The New York Times’ Maggie Haberman tweeted about Mueller’s indictments that a “big aspect of the Russian meddling was encouraging voting for a third-party candidate.” One Russian ad urged progressives to “choose peace” and vote for Green Party nominee Jill Stein as “the only way to take our country back.” The ad declared, “Trust me, it’s not a wasted vote.”
But for those with a preference between Trump and Clinton, it was due to our election method. Democratic consultant David Axelrod commented that “if Russians sought to redirect alienated HRC (Clinton) voters to third parties, as indictment alleges, it was a shrewd ploy.” Indeed, Stein ultimately won more votes than Trump’s victory margins in Michigan, Pennsylvania and Wisconsin, which collectively had enough electoral votes to decide the presidency.

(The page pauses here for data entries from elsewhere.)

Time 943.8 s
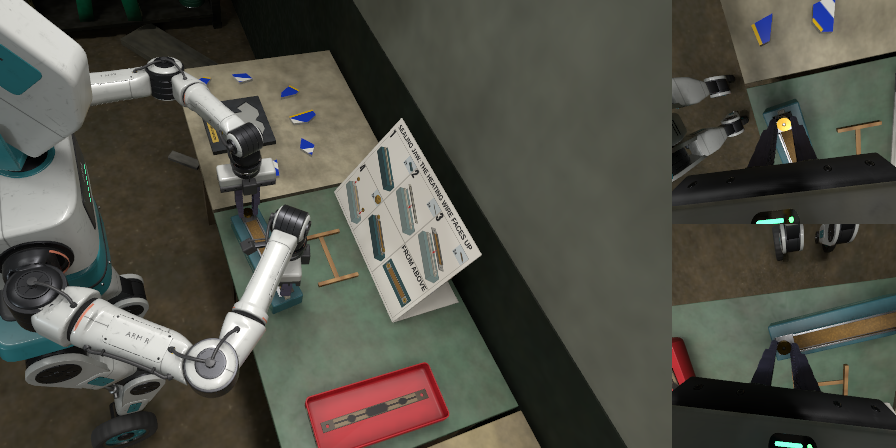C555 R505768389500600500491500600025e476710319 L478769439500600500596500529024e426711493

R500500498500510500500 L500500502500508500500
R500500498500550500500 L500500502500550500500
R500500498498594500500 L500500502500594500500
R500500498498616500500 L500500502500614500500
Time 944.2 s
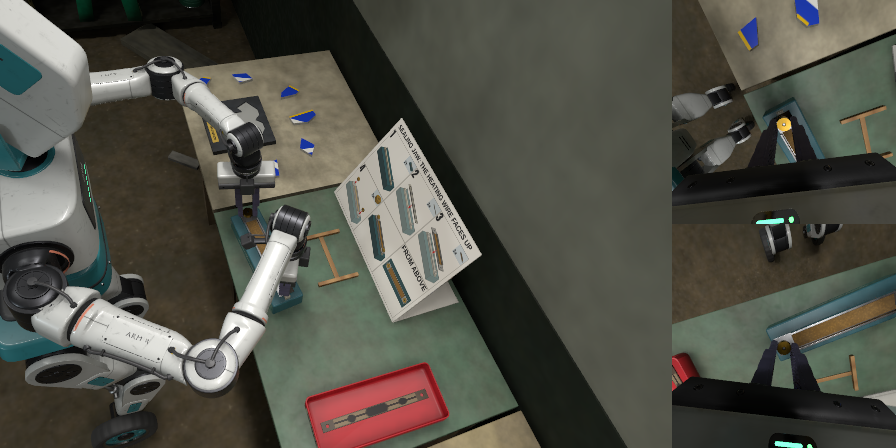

The Russians aren’t alone in manipulating this election method vulnerability. A ProPublica investigation revealed that allies of Democratic Senator Jon Tester in 2012 spent big money to boost a Libertarian as the “real conservative” in Montana. Tester ultimately won by 3.7 percent, with 6.6 percent going to the Libertarian. As Republicans take on Tester this year, a Republican activist has been exposed trying to secure the Green Party nomination to take votes away from Tester.
Such appalling tactics will remain “shrewd” as long as we maintain plurality voting. Fortunately, there’s a proven solution to the “plurality hack”: ranked choice voting. Voters rank their choice of candidates in order of preference, and ballots are counted in a series of “instant runoffs.” If a candidate wins a majority of first choices, that candidate wins, just like in any election. If not, the candidate with the fewest votes is eliminated, and their ballots go to the candidate ranked by the voter next on the ballot. This process continues until a candidate wins a majority.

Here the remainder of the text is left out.